第4節 食中毒への対応〔健康管理講話より抜粋〕
各種の食中毒の症状、経過、応急処置、治療について簡単に述べる。
<症状のチェックポイント>
- ①食中毒以外の消化器系障害ではないか?
- ②赤痢やコレラ等の法定伝染病ではないか?
- ③原因食は何であったか?いつ摂取したか?(生牡蠣の時間経過の場合もある)
- ④原因物質として何が考えられるか?(タラバガニは蟹ではなくヤドカリの仲間で毒)
- ⑤循環器系障害を起こしていないか?
- ⑥麻痺は無いか?血圧はどうか?
<何を調べるか>
- ①全身状態の検査(血圧、脈拍数、体温、呼吸数、チアノーゼ有無、脱水症状有無、等)
- ②便の検査 (便秘の有無、下痢の有無、回数、検便)
- ③尿の検査
- ④嘔吐物の検査
- ⑤血液検査
- ⑥神経系統の検査
- ⑦原因食の検査
<食中毒の症状>
どんな毒素が影響しているかは問診などで原因食を探しますが、主な症状を掲げます。
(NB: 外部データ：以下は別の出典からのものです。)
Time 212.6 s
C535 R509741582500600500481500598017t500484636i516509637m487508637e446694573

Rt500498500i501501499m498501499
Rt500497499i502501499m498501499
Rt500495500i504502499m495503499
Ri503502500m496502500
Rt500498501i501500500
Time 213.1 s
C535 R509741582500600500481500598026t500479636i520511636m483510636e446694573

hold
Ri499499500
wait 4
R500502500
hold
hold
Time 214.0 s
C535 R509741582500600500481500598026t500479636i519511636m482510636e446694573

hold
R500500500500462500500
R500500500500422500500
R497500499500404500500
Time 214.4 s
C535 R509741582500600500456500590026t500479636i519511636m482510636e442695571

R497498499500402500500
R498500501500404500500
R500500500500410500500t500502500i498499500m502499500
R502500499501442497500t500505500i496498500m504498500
急性胃腸炎に類似、39度以上の発熱、腰痛、関節痛、眩暈、精神不安定、麻痺、嘔吐、吐き気意識障害、下痢、脱水、呼吸障害など様々であり、危険なので早急に医師に掛かることです。
<応急処置>
- ①輸液(水分補給、ショック症状への治療と防止)
- ②強心剤注射(循環障害、特に心筋障害に対して)
- ③抗毒素血清注射(ボツリヌス菌中毒時)
- ④人工呼吸(フグ中毒等による呼吸障害がある時)
- ⑤抗生物質投与(食中毒患者の嘔吐の見られない早期に)
冷蔵庫内で細菌は繁殖しないわけではなく、5℃~10℃では殆ど増えません。高温と共に増殖し、外気温30℃の場所では半日で食中毒量まで細菌が増殖します。菌は。煮沸消毒の直後ならともかく、普通の状態で細菌数0はありません。多少は付着しているものです。ブドウ球菌は何処に出も生存していますから、帰宅後のうがい手洗いは習慣化して欲しいものです。要は冷蔵庫を過信しないことです。
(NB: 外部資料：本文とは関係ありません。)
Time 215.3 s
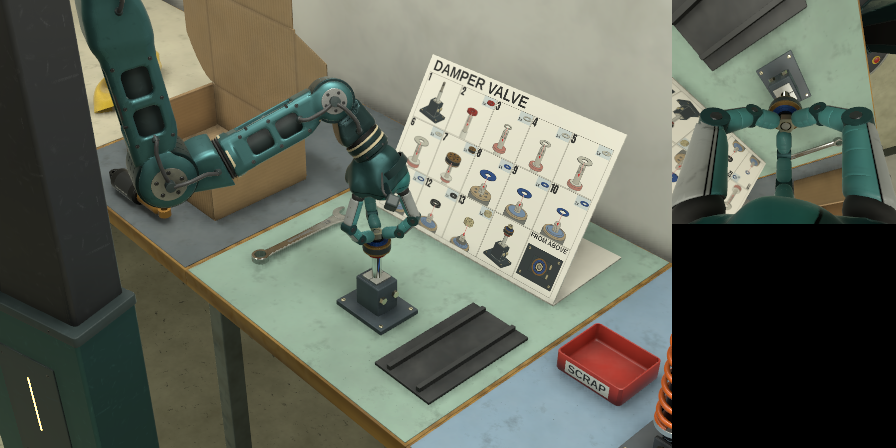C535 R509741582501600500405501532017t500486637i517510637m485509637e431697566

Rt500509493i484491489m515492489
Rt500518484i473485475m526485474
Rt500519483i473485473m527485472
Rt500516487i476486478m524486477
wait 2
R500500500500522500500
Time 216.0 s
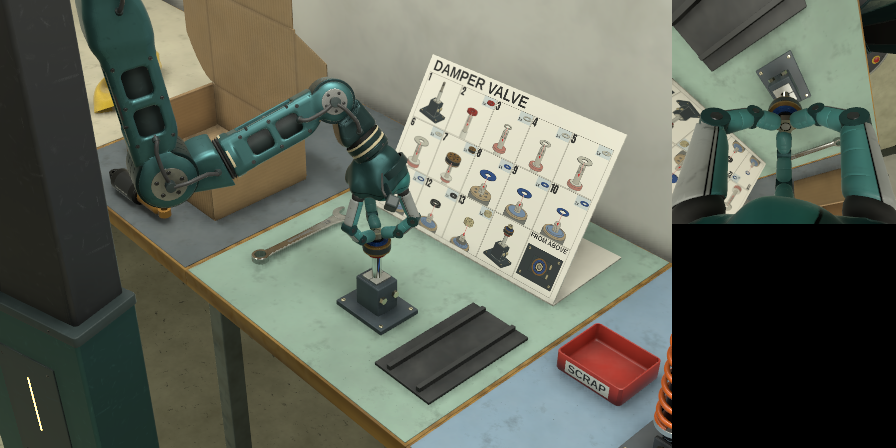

食品の保存には、冷凍、冷温、乾燥、清潔、完全包装、煮沸に心掛けて下さい。調理器具は使用の都度に清潔、清拭、乾燥を心掛けて下さい。腸ビブリオ菌は好塩菌とも呼ばれ、塩分のない場所では生きてゆけません。従って、海産物には付着している、と考えて欲しいのです。食用にする場合には、出来る限り煮るか水洗いをすることが必要です。また、水洗い前に霜などが他の食品に付着しないように注意して下さい。
食品調理者が感染症(化膿性の炎症)の場合には、調理を避けて欲しいものです。どうしても調理する場合には、患部を完全に被覆するようにゴム手袋や指サックなどで被い、食品に直接触らない様にして下さい。それはブドウ球菌が直ぐに伝染するからです。清潔と衛生の観念が極めて重要ですから、咳やクシャミも要注意です。